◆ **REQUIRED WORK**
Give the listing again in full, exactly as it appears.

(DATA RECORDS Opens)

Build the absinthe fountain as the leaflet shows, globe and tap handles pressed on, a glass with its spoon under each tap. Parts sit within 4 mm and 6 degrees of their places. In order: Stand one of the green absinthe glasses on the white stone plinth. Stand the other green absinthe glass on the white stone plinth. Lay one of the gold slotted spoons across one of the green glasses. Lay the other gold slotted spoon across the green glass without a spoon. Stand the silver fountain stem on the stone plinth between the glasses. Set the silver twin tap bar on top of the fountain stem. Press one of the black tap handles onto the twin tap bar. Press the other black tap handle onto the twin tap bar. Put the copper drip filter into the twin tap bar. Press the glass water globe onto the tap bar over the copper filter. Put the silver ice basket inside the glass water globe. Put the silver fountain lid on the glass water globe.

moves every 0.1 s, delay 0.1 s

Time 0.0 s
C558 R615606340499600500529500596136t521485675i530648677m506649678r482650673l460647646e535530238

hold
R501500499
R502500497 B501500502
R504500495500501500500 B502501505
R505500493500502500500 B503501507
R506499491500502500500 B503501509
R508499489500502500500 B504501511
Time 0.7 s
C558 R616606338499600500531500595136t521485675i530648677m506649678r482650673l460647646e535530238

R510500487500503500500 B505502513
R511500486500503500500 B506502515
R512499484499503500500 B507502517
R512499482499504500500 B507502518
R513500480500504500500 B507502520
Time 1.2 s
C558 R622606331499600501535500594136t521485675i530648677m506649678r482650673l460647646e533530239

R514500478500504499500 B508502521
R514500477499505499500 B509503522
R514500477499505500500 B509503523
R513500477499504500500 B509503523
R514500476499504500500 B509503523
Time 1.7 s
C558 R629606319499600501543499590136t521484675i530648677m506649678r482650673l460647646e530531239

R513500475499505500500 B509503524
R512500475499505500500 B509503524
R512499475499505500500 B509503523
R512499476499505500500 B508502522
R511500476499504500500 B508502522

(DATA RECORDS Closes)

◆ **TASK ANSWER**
Build the absinthe fountain as the leaflet shows, globe and tap handles pressed on, a glass with its spoon under each tap. Parts sit within 4 mm and 6 degrees of their places. In order: Stand one of the green absinthe glasses on the white stone plinth. Stand the other green absinthe glass on the white stone plinth. Lay one of the gold slotted spoons across one of the green glasses. Lay the other gold slotted spoon across the green glass without a spoon. Stand the silver fountain stem on the stone plinth between the glasses. Set the silver twin tap bar on top of the fountain stem. Press one of the black tap handles onto the twin tap bar. Press the other black tap handle onto the twin tap bar. Put the copper drip filter into the twin tap bar. Press the glass water globe onto the tap bar over the copper filter. Put the silver ice basket inside the glass water globe. Put the silver fountain lid on the glass water globe.

moves every 0.1 s, delay 0.1 s

Time 0.0 s
C558 R615606340499600500529500596136t521485675i530648677m506649678r482650673l460647646e535530238

hold
R501500499
R502500497 B501500502
R504500495500501500500 B502501505
R505500493500502500500 B503501507
R506499491500502500500 B503501509
R508499489500502500500 B504501511
Time 0.7 s
C558 R616606338499600500531500595136t521485675i530648677m506649678r482650673l460647646e535530238

R510500487500503500500 B505502513
R511500486500503500500 B506502515
R512499484499503500500 B507502517
R512499482499504500500 B507502518
R513500480500504500500 B507502520
Time 1.2 s
C558 R622606331499600501535500594136t521485675i530648677m506649678r482650673l460647646e533530239

R514500478500504499500 B508502521
R514500477499505499500 B509503522
R514500477499505500500 B509503523
R513500477499504500500 B509503523
R514500476499504500500 B509503523
Time 1.7 s
C558 R629606319499600501543499590136t521484675i530648677m506649678r482650673l460647646e530531239

R513500475499505500500 B509503524
R512500475499505500500 B509503524
R512499475499505500500 B509503523
R512499476499505500500 B508502522
R511500476499504500500 B508502522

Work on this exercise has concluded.